Acusada de matar a mãe com medicamentos vai a júri nesta quinta

O júri inicia às 9h no Fórum da Comarca de Caçador

Inicia nesta quinta-feira, 20, o júri popular de três réus, cujos acusados pela morte de Elenir Ribeiro, que teria morrido após ingerir grande quantidade de remédio para emagrecer ministrado pela filha, Valéria Ribeiro, 24 anos. Ainda ficarão no banco dos réus a prima Priscila de Fátima Ribeiro, 26 anos, e Leandro Negretti, 25 anos.

O júri inicia às 9h no Fórum da Comarca de Caçador e será presidido pelo juiz Rodrigo Dadalt e na acusação atuará o promotor João Paulo de Andrade.
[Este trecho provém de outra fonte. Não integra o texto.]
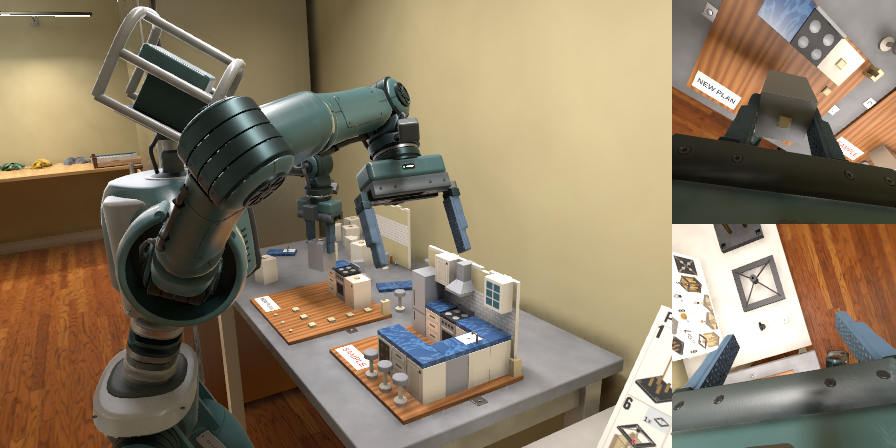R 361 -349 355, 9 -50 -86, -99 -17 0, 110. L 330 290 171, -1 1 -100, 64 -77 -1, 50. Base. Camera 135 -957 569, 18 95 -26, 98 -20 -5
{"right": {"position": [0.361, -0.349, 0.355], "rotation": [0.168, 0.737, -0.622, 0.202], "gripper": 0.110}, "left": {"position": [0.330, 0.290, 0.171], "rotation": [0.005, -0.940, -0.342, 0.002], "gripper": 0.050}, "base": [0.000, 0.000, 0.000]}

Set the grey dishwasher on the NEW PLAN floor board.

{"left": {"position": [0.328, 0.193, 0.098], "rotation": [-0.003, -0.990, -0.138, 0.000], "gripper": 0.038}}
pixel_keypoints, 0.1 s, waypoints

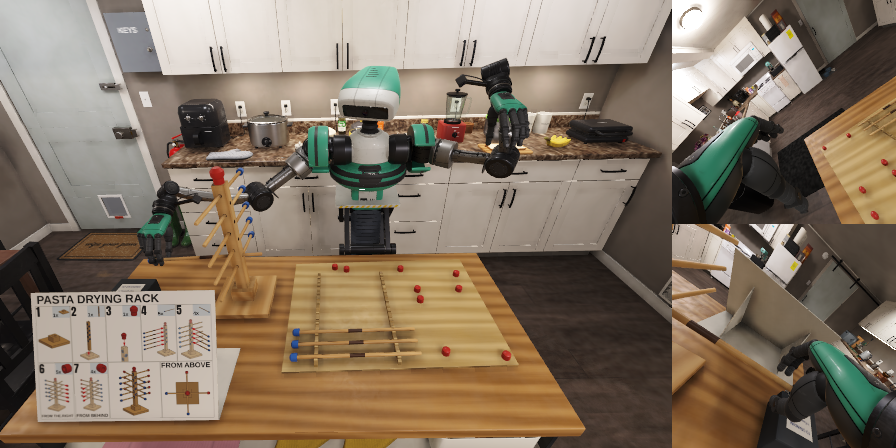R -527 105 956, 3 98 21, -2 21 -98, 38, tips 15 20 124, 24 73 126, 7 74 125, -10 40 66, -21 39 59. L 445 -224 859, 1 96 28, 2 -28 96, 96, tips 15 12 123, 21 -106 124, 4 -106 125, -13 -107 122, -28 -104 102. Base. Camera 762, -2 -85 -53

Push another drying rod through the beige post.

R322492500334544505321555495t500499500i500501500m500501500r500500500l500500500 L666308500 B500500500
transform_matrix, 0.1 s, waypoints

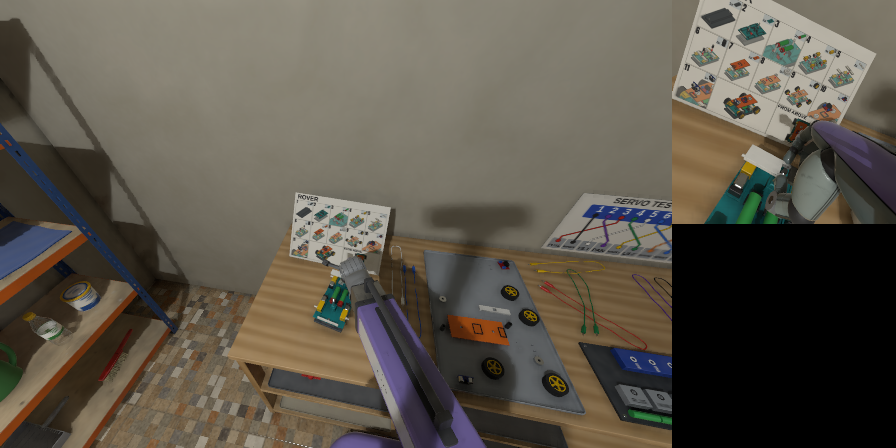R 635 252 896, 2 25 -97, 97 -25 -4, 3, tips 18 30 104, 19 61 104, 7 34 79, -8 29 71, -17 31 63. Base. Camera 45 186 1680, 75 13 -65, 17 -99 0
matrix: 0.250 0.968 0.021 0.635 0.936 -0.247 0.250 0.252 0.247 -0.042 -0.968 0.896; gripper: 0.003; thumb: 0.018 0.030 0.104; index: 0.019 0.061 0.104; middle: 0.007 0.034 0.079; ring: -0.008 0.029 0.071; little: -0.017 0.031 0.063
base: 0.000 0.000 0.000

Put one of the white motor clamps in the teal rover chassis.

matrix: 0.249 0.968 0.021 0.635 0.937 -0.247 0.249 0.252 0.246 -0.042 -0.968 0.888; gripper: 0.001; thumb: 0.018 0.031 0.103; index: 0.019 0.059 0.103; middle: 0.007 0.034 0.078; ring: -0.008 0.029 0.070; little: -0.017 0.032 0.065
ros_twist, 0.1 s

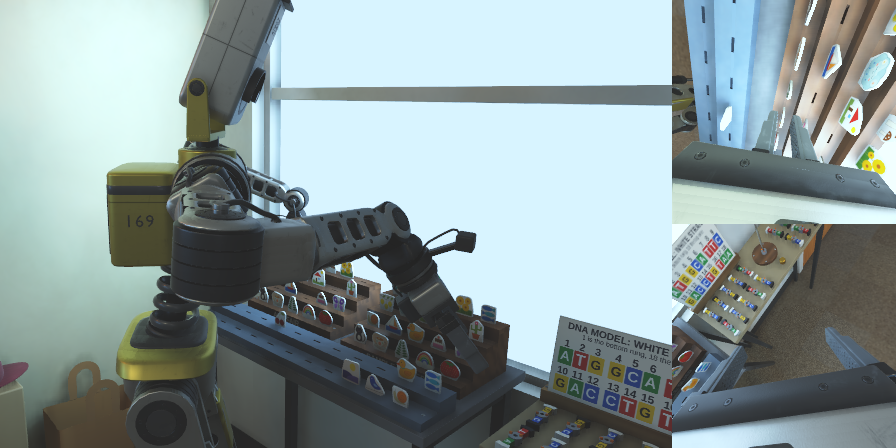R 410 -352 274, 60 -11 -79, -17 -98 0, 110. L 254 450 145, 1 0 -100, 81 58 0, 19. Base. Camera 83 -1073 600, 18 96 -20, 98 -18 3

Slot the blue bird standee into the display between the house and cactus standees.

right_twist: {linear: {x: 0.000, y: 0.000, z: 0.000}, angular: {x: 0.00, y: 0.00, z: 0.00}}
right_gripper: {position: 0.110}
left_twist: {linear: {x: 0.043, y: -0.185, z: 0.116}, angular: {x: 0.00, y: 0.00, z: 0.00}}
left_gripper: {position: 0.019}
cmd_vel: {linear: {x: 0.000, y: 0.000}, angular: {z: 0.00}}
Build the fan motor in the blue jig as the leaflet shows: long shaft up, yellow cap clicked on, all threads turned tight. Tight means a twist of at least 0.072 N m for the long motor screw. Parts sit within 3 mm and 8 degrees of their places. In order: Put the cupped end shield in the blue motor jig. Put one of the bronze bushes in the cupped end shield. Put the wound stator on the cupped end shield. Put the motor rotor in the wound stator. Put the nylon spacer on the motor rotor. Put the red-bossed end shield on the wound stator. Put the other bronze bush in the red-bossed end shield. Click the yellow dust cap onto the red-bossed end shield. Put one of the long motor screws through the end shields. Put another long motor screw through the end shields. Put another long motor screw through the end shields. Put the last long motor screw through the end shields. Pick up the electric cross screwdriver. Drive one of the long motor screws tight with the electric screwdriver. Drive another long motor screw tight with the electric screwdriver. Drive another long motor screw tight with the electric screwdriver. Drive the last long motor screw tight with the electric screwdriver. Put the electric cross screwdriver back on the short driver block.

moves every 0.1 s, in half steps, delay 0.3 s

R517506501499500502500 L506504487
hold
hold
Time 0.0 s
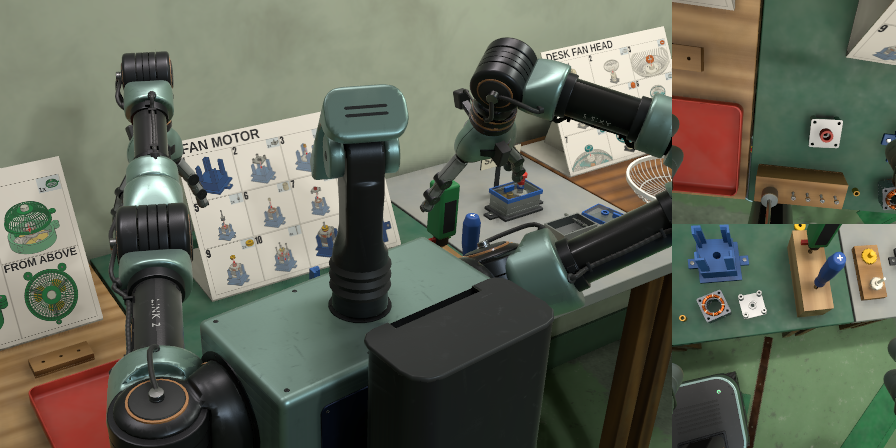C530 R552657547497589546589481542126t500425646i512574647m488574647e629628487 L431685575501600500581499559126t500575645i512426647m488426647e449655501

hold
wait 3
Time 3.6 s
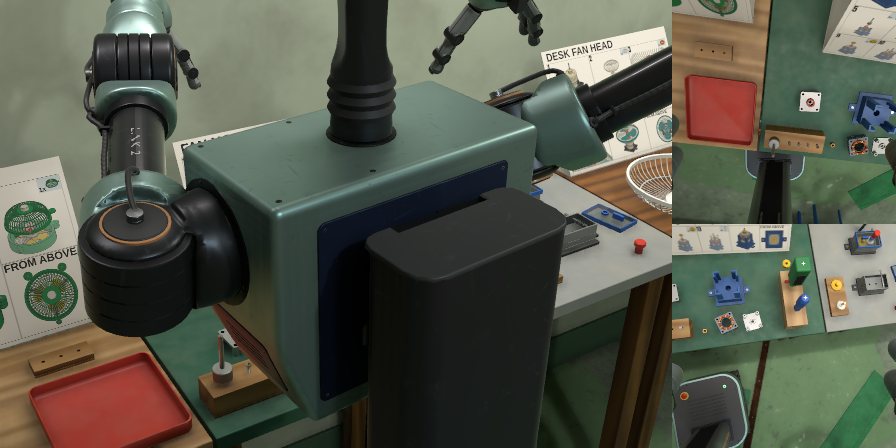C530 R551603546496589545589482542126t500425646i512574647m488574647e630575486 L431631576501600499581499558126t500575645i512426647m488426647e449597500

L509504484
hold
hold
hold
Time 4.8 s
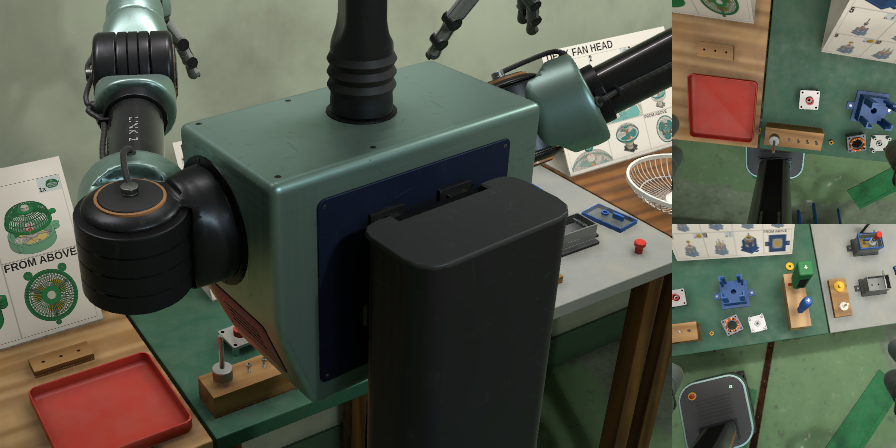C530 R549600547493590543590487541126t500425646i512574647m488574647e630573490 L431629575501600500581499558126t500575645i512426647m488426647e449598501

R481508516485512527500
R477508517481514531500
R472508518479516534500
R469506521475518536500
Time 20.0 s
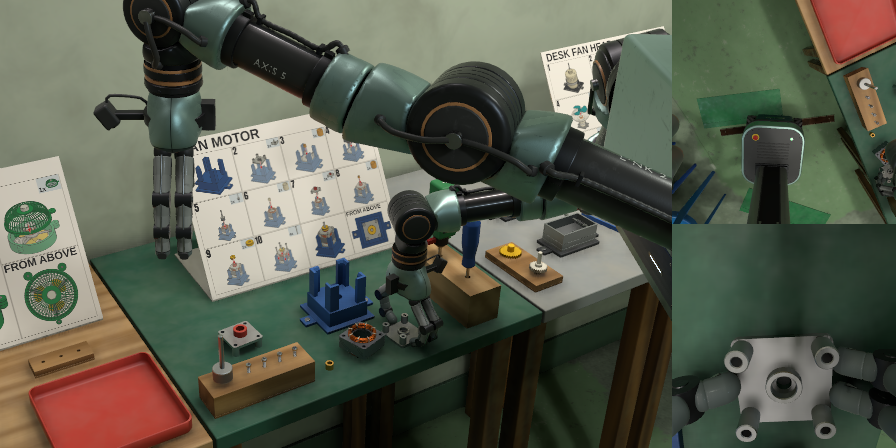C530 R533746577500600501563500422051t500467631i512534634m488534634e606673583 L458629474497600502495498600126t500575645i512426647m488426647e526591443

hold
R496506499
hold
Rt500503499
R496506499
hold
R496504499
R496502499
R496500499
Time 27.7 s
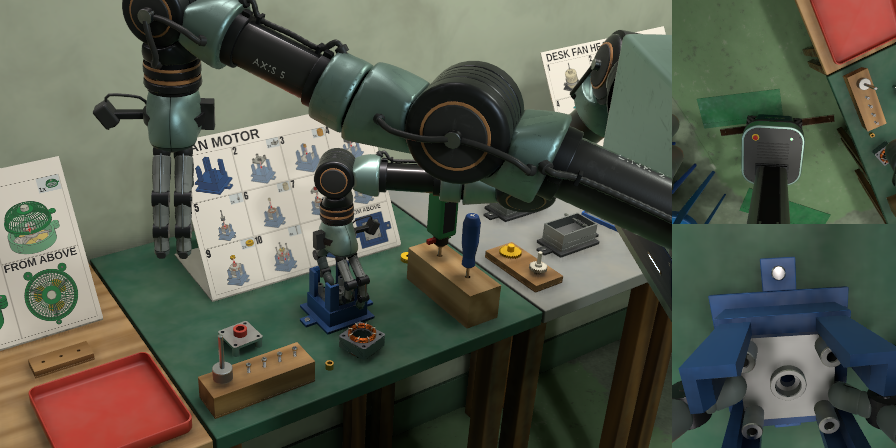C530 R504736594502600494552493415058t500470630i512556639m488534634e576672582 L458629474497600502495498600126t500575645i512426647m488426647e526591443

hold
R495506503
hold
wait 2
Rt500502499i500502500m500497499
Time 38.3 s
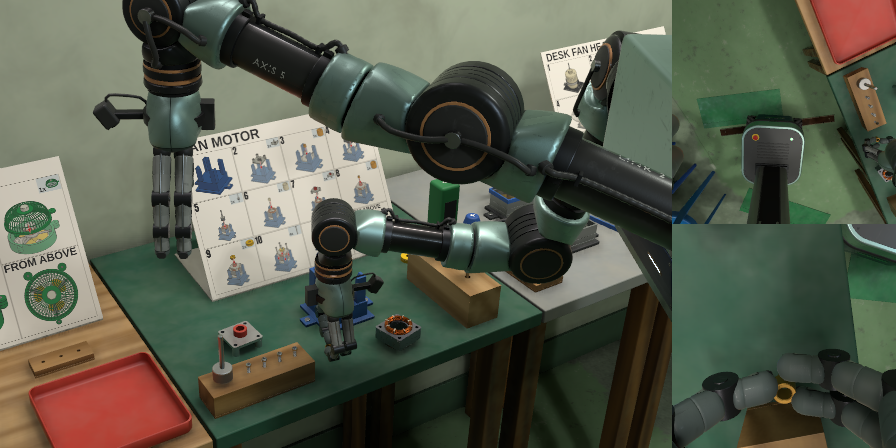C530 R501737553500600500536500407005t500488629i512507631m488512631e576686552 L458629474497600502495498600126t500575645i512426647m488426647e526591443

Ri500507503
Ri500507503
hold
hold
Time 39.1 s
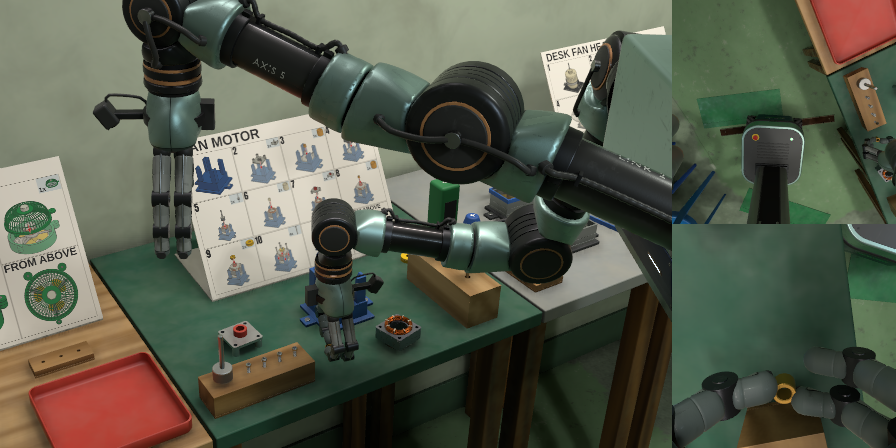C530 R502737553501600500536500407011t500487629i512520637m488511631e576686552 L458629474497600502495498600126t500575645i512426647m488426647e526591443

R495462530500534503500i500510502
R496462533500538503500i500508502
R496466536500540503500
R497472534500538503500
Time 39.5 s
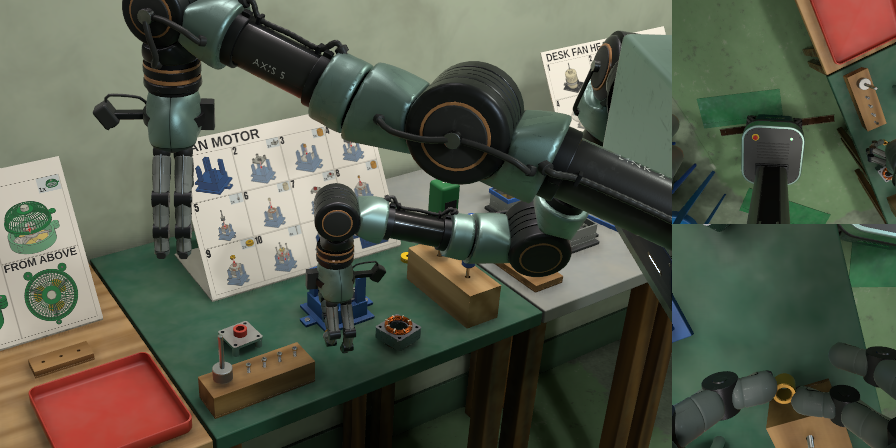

A defesa será feita por dois advogados, a advogada Marcia Helena da Silva defendendo as primas Valéria e Priscila e Sandro de Oliveira, fazendo a defesa de Leandro Negretti.

De acordo com a advogada, que acompanha o caso desde a prisão do trio, é um caso bastante complexo e tem o agravante de ser mãe e filha. Ela disse ainda que será discutido o fato com todo o conjunto de provas, também a questão do agravante e as qualificadoras.

“O júri vai julgar um caso bem complexo com três réus. Isso não é um caso atípico, mas quando o processo não gera provas técnicas, não tem materialidade como é este caso, onde a acusação está embasada em um único áudio feito pelos acusados, deve se analisar outras provas e existem muitas testemunhas”, disse a advogada.

Marcia disse ainda que busca sempre a verdade real, e isso é o que vai nortear o processo de júri. Quanto ao tempo de possivelmente dois dias de julgamento, é irrelevante desde que possam ouvir todas as testemunhas e saber o que elas têm a esclarecer para então fazer um julgamento isento do que foi exposto até agora.

“Durante a investigação, foi levantado um crime, porém há toda uma história por trás que perdura por 23 anos. É bastante longa e tem toda uma circunstância que vai ser esclarecida no júri. Desde o início da investigação, foi colocado um foco e viram que não era um crime e depois apareceu o áudio”, explicou.

A advogada comentou ainda que os réus estão presos há mais de um ano e o será um júri atípico em Caçador que pode durar dois dias.

“Eu busco sempre trabalhar em cima da verdade e busco acima de tudo um julgamento justo. Espero que seja aplicada uma pena conforme os fatos e as provas do processo e não sobre o que foi jogado ao vento sem comprovação, Vamos ter novamente a explanação de tudo que aconteceu e queremos deixar o mais claro possível para que os jurados possam entender e fazer um julgamento isento”, enfatizou.

Váléria já confessou o crime e irá manter isso no júri. “Quando ela foi presa, na Delegacia optou por ficar em silêncio, até porque não tinha um advogado ao lado, mas vai manter tudo o que disse nas audiências e isso não é uma tática da defesa, ela mesma está ciente disto. A sentença sai até sexta-feira e esperamos que seja uma pena justa. A nossa ideia é esclarecer os fatos na sua totalidade e não a partir de um áudio”, finalizou.

Relembre o caso:

A mãe da jovem sofria de esquizofrenia e necessitava de cuidados especiais, dos quais a filha era encarregada. Segundo o delegado, o ex-namorado, Leandro Negretti indicou um emagrecedor vendido sem retenção de receita médica, que segundo ele não seria identificado em uma perícia.

Segundo a investigação, Valéria Ribeiro da Silva e a prima, Priscila de Fátima Ribeiro assistiram à agonia da mulher por três horas. “Só depois de uma hora, quando tiveram certeza da morte dela, simularam um pedido de socorro aos bombeiros”, contou o delegado. Elenir morreu em março – na época, um atestado classificou a morte como natural.